I've received a lot of flak for this answer in other communities, but, if a stat...

stetrain · on Sept 7, 2023

Not a copyright lawyer, but if we take the AI out of it then derivative works, fair use, etc. are already a grey area. It's a thing that gets argued about all the time in court cases.

If I train a model that given the input "When Mr. Bilbo Baggins" produces the entirety of The Lord of the Rings trilogy and release it, I have probably infringed copyright.

If I train a model that produces some generic paragraphs about "mountains" and "dragons" but contains no meaningful direct quotes or phrases, then that probably isn't a violation on its own. Those words appear in Tolkien's works but are not themselves enough to copyright.

If to train that model it is demonstrated that I copied Tolkien's works in a way not allowed for by the copyright license, (ie buying the book once and copying their text thousands of times across servers to train an AI model) then perhaps I have violated copyright in the interim steps even if the output of my model is no longer consider a copy of the original works.
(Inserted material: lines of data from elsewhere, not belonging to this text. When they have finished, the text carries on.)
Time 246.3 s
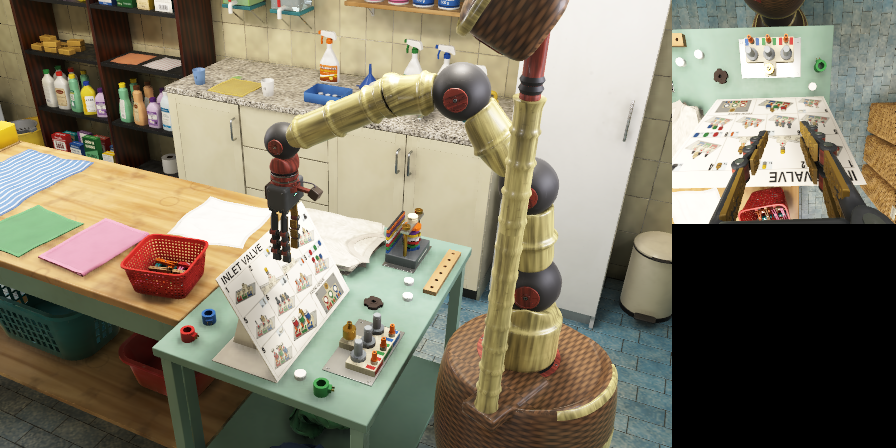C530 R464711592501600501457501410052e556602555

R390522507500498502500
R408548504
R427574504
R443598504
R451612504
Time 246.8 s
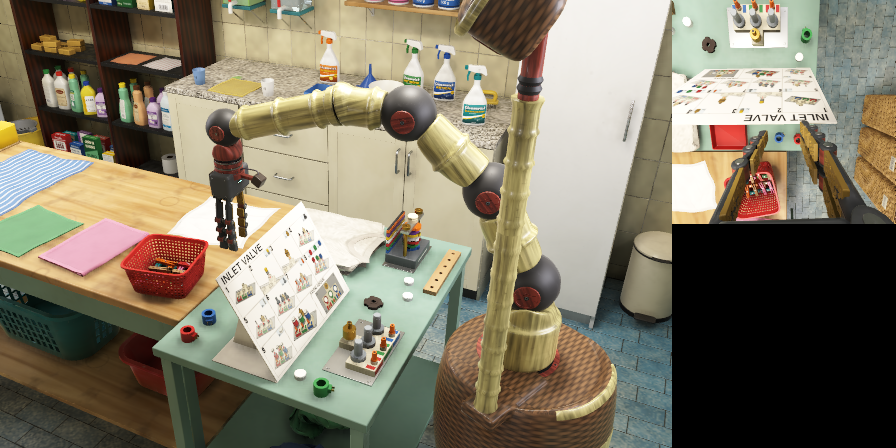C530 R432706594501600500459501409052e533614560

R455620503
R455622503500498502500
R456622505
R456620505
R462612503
I don't think there are black and white answers here. At one point does a chopped up and statisticized copyrighted work become no longer a copyrighted work? Can you train a model on something without first copying that thing in a way that violates copyright law?
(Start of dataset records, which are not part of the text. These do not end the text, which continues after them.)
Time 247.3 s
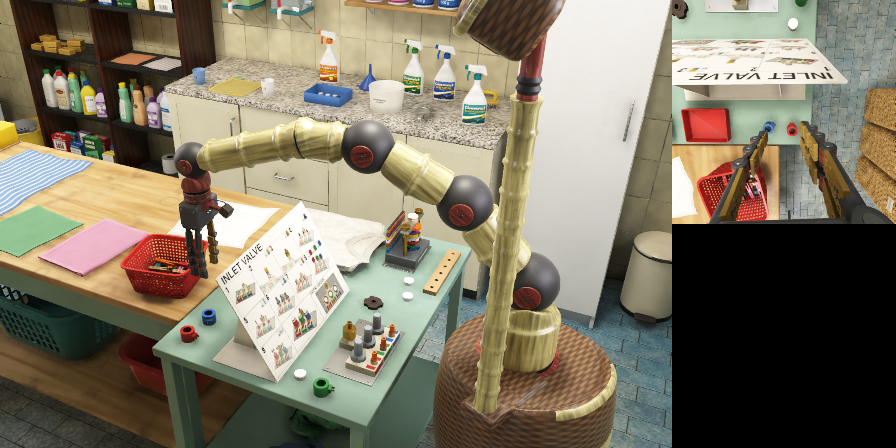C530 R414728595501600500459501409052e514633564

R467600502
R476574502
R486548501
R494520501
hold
These are squishy human concepts that get decided by humans in courtrooms and legislative bodies. I don't think the details of the math involved are going to make a big difference in the eventual outcomes.

burnished · on Sept 7, 2023

Not a lawyer.

But, no, it isn't stealing, but no one was talking about theft here - copyright violation is a separate concept. I think in part the less than cold welcome you are receiving is due to this subtle but fundamental difference

whitfieldsdad · on Sept 7, 2023

Ah, gotcha - I assumed that if some document said you couldn't use something for some purpose and you decided to use it anyway it would be considered theft from the intellectual property owner.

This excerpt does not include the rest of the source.